My main gripe with them is that different TypedDicts are not compatible with each other. For example, it would be very helpful if a dict with x:str and y:str fields were considered superclasses of dicts with x:str, y:str and z:str like they are in TypeScript, but they aren't. They are considered different types, limiting their usability in some contexts.

When using homogenous dicts, you can still use dict[str, T], and T can be Any if you don't want to type the whole thing. You can use any hashable type instead of str for keys. I often do that when reading JSON from dynamically typed dict[str, Any] to dataclasses.

cbsmith · 2024-09-24T17:52:44 1727200364

    class X(TypedDict):
        x: str

    class Y(TypedDict):
        y: str

    class XYZ(X, Y):
        z: str

That should get you the class/superclass relationship that you want, no?

maleldil · 2024-09-24T20:39:12 1727210352

That needs to be explicit for any interacting types. You must define separate classes and explicitly define their hierarchy. This is fine if you control all the types, but it breaks down quickly. The best example is having two TypedDicts with the same members; in Python, you cannot use one instead of the other.

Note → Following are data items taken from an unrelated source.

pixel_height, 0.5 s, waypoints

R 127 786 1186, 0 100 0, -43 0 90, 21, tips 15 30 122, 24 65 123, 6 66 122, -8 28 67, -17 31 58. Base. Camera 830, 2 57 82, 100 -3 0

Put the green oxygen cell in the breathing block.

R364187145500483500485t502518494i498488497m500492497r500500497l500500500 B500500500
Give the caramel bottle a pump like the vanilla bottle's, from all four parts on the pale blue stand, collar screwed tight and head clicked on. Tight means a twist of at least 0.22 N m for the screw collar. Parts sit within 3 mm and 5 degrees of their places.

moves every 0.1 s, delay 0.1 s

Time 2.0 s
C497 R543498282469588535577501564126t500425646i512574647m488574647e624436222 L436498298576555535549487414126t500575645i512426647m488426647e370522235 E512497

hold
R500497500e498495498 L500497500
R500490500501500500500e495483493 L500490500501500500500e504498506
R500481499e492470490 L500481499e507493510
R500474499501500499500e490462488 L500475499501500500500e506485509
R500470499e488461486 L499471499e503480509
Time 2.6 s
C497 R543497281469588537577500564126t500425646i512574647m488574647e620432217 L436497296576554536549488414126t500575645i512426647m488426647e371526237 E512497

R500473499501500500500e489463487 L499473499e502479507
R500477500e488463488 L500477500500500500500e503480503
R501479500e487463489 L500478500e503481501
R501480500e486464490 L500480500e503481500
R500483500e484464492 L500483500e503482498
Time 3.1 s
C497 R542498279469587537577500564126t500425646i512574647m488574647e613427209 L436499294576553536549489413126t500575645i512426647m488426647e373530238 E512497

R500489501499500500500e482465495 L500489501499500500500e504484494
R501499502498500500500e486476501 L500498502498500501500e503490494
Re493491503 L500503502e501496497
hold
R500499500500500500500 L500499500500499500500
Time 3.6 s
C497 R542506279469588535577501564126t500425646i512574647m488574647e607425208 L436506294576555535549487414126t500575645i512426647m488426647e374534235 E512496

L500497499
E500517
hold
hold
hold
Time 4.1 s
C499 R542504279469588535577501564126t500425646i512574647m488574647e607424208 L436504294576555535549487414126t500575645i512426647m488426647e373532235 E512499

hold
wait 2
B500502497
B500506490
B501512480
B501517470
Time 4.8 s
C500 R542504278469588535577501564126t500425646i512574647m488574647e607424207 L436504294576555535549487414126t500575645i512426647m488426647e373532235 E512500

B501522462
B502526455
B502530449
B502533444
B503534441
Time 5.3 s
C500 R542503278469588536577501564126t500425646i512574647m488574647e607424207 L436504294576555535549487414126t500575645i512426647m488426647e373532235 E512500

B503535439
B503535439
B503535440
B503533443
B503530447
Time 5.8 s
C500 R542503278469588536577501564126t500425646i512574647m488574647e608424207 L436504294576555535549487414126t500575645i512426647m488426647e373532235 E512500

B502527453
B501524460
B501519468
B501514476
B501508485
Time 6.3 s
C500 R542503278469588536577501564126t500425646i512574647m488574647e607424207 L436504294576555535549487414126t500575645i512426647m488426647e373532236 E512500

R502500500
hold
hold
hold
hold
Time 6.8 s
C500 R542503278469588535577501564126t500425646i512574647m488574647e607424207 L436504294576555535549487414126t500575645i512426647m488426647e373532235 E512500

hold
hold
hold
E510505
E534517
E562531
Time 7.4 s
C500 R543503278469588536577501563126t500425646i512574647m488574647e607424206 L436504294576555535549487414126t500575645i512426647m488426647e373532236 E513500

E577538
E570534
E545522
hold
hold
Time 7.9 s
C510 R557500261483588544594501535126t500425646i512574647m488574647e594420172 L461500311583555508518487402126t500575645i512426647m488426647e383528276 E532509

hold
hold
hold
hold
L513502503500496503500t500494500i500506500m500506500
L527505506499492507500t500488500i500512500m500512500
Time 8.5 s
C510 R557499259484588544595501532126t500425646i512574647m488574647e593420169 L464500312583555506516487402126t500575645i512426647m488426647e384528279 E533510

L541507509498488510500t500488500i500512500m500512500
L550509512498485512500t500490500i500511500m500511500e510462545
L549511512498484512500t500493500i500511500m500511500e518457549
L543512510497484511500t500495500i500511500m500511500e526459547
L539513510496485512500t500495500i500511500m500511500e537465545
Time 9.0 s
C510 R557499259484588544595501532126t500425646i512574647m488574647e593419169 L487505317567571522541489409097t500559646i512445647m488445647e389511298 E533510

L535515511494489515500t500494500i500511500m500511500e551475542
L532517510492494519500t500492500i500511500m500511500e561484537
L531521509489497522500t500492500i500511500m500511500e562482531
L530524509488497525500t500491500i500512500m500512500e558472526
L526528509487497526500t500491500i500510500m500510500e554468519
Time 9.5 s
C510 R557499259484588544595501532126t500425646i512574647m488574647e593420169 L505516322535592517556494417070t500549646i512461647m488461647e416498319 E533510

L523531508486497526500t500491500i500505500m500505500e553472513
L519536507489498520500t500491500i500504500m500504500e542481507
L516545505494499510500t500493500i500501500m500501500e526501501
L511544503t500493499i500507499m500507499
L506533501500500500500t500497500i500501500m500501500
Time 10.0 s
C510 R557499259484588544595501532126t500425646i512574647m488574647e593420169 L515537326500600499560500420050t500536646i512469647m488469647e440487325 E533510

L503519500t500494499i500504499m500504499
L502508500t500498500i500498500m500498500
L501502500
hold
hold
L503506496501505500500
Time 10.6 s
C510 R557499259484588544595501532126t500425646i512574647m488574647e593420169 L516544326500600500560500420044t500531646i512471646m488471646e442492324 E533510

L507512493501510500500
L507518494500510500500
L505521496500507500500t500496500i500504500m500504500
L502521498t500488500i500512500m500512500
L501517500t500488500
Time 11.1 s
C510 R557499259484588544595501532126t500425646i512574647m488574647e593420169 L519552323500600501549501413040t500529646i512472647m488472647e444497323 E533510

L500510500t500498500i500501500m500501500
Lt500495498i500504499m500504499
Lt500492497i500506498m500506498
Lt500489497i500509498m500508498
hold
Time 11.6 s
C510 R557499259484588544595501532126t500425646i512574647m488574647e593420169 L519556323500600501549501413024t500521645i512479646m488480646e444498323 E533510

    from typing import TypedDict

    class A(TypedDict):
        a: int
        b: str
        

    class B(TypedDict):
        a: int
        b: str
        
    def f(a: A) -> None: pass

    b = B(a=1, b='b')
    f(B) # mypy error: Argument 1 to "f" has incompatible type "type[B]"; expected "A"  [arg-type]

On the other hand, this is legal in Typescript:

    interface A {
      a: number;
      b: string;
    }

    interface B {
      a: number;
      b: string;
    }  

    function f(a: A) {}

    const b: B = {a: 1, b: 'b'};
    f(b);

This is most useful when A has a subset of B's attributes, like this (which also doesn't work in Python):

    interface A {
      a: number;
    }

    interface B {
      a: number;
      b: string;
    }  

    function f(a: A) {}

    const b: B = {a: 1, b: 'b'};
    f(b);

cbsmith · 2024-09-24T22:36:17 1727217377

That seems a lot like duck typing to me.

maleldil · 2024-09-25T08:00:54 1727251254

Yes, it is. Typed Python supports duck typing to some extent; see typing.Protocol and stuff like Sequence, Iterable, Mapping, etc.

cbsmith · 2024-09-25T16:53:04 1727283184

I'd argue non-typed Python supports duck typing pretty well too, so you don't necessarily need Typed Python to support it.

sodapopcan · 2024-09-24T16:36:27 1727195787

Awesome, thanks for the clarification.

cbsmith · 2024-09-24T15:47:43 1727192863

Python classes are basically dictionaries that have a distinct type bound to them. Alternatively you can subclass from dictionary to give yourself a distinct type but still be a dictionary. Slotted classes are basically named tuples (and of course, Python has actual named tuples and dataclasses), so there's a lot of ways to "tag" a collection with a specific type in mind.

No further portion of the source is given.